Often, you may want to run a single agent in a team configuration.
This is useful for running the {py:class}~autogen_agentchat.agents.AssistantAgent in a loop
until a termination condition is met.
This is different from running the {py:class}~autogen_agentchat.agents.AssistantAgent using
its {py:meth}~autogen_agentchat.agents.BaseChatAgent.run or {py:meth}~autogen_agentchat.agents.BaseChatAgent.run_stream method,
which only runs the agent for one step and returns the result.
See {py:class}~autogen_agentchat.agents.AssistantAgent for more details about a single step.
Here is an example of running a single agent in a {py:class}~autogen_agentchat.teams.RoundRobinGroupChat team configuration
with a {py:class}~autogen_agentchat.conditions.TextMessageTermination condition.
The task is to increment a number until it reaches 10 using a tool.

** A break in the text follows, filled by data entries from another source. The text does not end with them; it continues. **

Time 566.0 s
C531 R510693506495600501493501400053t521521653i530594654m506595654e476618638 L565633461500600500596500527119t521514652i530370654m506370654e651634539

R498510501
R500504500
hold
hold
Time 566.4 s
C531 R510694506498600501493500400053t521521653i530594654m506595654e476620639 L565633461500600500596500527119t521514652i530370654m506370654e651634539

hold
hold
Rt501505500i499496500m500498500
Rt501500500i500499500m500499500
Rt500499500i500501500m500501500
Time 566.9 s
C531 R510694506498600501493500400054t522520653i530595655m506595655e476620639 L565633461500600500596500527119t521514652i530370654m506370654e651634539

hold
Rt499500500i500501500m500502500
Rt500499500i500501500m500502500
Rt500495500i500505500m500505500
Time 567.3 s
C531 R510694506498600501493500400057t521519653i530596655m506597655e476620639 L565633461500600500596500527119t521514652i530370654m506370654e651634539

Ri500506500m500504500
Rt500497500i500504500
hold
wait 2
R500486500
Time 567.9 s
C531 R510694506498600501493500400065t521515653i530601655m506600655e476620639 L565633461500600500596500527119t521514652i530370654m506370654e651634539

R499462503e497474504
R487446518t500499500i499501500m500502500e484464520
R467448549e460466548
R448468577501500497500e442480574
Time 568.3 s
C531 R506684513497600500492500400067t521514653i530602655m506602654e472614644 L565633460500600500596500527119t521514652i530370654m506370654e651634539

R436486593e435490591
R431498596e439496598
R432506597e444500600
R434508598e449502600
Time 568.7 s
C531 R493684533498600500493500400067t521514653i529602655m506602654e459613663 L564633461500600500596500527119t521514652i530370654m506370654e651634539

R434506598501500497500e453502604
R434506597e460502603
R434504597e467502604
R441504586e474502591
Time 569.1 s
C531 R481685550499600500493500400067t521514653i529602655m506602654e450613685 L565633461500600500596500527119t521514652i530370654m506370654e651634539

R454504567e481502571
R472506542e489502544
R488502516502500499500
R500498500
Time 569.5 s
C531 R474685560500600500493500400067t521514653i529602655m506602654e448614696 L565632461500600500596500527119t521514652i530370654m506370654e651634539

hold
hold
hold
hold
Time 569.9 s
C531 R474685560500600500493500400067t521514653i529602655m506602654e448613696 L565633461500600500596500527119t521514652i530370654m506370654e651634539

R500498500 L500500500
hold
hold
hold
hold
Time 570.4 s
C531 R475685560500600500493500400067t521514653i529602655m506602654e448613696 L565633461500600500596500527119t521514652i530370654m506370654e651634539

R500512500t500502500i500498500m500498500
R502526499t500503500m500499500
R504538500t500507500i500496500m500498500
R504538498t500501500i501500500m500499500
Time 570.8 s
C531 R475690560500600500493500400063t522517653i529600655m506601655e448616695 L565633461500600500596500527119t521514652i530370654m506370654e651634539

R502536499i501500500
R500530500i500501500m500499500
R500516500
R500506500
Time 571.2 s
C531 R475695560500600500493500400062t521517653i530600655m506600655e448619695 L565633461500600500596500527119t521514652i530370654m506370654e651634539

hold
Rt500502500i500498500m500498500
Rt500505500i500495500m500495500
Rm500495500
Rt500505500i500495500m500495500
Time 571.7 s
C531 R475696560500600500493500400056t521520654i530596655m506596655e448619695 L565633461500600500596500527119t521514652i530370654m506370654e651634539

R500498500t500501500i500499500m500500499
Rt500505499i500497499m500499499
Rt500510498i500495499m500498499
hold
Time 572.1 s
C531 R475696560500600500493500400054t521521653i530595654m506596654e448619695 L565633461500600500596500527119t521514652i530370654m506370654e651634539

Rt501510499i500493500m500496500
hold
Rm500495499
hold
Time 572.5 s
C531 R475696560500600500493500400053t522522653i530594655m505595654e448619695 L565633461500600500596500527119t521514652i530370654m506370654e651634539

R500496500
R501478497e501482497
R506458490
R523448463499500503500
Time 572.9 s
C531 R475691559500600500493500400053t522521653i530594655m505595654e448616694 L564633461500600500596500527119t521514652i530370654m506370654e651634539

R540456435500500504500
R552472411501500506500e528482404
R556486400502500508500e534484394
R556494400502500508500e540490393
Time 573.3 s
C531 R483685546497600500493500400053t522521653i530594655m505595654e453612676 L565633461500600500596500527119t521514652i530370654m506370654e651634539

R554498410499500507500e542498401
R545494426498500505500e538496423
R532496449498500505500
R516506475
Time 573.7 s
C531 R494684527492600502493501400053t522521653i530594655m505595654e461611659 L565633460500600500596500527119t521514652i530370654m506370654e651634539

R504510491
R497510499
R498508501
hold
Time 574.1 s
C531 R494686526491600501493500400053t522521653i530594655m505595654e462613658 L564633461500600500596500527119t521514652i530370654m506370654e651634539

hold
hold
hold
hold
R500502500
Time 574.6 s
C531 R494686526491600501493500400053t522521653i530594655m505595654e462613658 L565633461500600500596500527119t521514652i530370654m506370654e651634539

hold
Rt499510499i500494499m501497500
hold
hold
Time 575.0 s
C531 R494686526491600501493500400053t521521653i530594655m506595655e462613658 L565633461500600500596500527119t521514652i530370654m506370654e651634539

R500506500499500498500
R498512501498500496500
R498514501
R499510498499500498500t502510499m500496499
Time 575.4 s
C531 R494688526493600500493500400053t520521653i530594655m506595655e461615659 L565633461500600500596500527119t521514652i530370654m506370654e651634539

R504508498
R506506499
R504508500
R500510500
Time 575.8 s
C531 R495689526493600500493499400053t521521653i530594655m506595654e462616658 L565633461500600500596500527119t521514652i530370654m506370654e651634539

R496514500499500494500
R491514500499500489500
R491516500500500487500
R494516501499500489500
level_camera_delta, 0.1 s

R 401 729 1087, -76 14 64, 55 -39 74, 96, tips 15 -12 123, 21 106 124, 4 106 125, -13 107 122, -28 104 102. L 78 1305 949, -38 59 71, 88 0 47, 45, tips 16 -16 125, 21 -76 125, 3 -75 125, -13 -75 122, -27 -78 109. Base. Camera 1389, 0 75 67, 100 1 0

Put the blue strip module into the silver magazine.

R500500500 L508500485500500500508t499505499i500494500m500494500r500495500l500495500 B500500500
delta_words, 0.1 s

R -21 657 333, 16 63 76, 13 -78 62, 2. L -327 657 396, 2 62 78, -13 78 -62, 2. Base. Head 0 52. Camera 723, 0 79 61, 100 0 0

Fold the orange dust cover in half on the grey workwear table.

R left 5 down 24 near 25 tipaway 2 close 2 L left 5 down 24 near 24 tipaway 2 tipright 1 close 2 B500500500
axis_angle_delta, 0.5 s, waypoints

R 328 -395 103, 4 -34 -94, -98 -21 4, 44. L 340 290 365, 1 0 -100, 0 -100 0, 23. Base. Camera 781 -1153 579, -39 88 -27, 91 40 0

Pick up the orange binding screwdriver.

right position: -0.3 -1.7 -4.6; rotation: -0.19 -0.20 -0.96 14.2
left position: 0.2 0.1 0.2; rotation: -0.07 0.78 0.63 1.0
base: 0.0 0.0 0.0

The agent will keep calling the tool until the number reaches 10,
and then it will return a final {py:class}~autogen_agentchat.messages.TextMessage
which will stop the run.
from autogen_agentchat.agents import AssistantAgent
from autogen_agentchat.conditions import TextMessageTermination
from autogen_agentchat.teams import RoundRobinGroupChat
from autogen_agentchat.ui import Console
from autogen_ext.models.openai import OpenAIChatCompletionClient
model_client = OpenAIChatCompletionClient(
model="gpt-4o",
# api_key="sk-...", # Optional if you have an OPENAI_API_KEY env variable set.
# Disable parallel tool calls for this example.
parallel_tool_calls=False, # type: ignore
)
# Create a tool for incrementing a number.
def increment_number(number: int) -> int:
"""Increment a number by 1."""
return number + 1
# Create a tool agent that uses the increment_number function.
looped_assistant = AssistantAgent(
"looped_assistant",
model_client=model_client,
tools=[increment_number], # Register the tool.
system_message="You are a helpful AI assistant, use the tool to increment the number.",
)
# Termination condition that stops the task if the agent responds with a text message.
termination_condition = TextMessageTermination("looped_assistant")
# Create a team with the looped assistant agent and the termination condition.
team = RoundRobinGroupChat(
[looped_assistant],
termination_condition=termination_condition,
)
# Run the team with a task and print the messages to the console.
async for message in team.run_stream(task="Increment the number 5 to 10."): # type: ignore
print(type(message).__name__, message)
await model_client.close()
The key is to focus on the termination condition.
In this example, we use a {py:class}~autogen_agentchat.conditions.TextMessageTermination condition
that stops the team when the agent stop producing {py:class}~autogen_agentchat.messages.ToolCallSummaryMessage.
The team will keep running until the agent produces a {py:class}~autogen_agentchat.messages.TextMessage with the final result.
You can also use other termination conditions to control the agent. See Termination Conditions for more details.